The GOBIOM database is a comprehensive collection of all the clinically evaluated, exploratory and preclinical biomarkers associated with different therapeutic areas reported in global clinical trials, clinical and preclinical studies. It contains information on 12,000 biomarkers comprising of biochemical, genomic, imaging, metabolite, cellular and physiological markers with multiple data points covering experimental, analytical, clinical and statistical data with their qualifications under different medical interventions. According to the company, the GOBIOM database, which has the latest and updated information on all the biomarkers reported in various clinical and preclinical studies, will be of enormous use to US FDA in its biomarker qualification process.

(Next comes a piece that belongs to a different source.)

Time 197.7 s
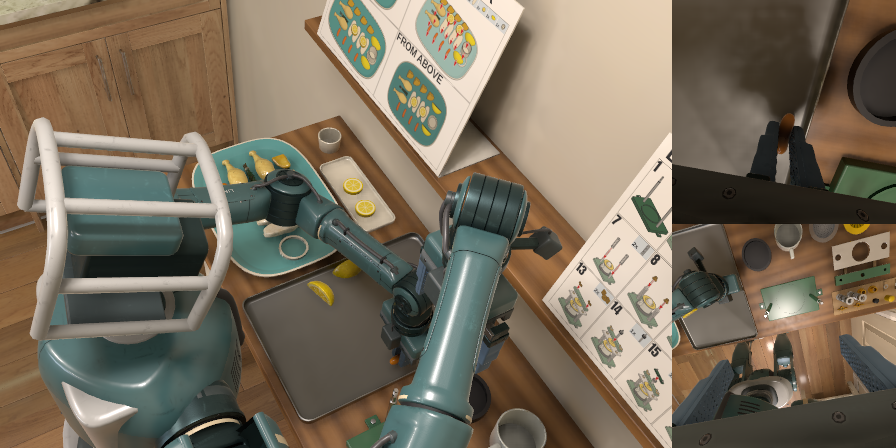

“The collaboration with the US FDA helped GVK BIO in developing the safety biomarker content in GOBIOM. The interconnectivity between the organ toxicities to the drug, dose and population was developed with equal emphasis on its preclinical qualification. Biomarker analysis tools were integrated into the database such that the user can make comparative analysis between the biomarkers of their interest”, said, Sreeni Devidas, vice president, Sales and Marketing, Informatics, GVK Bioscience
It is learnt that GVK Bio, a leading discovery research and development organization that provides a broad spectrum of services, stand-alone and integrated, across the R&D value chain, has extended the license for a period of one year and the license is perpetual in nature. However, the company has declines to reveal the financial terms of the same.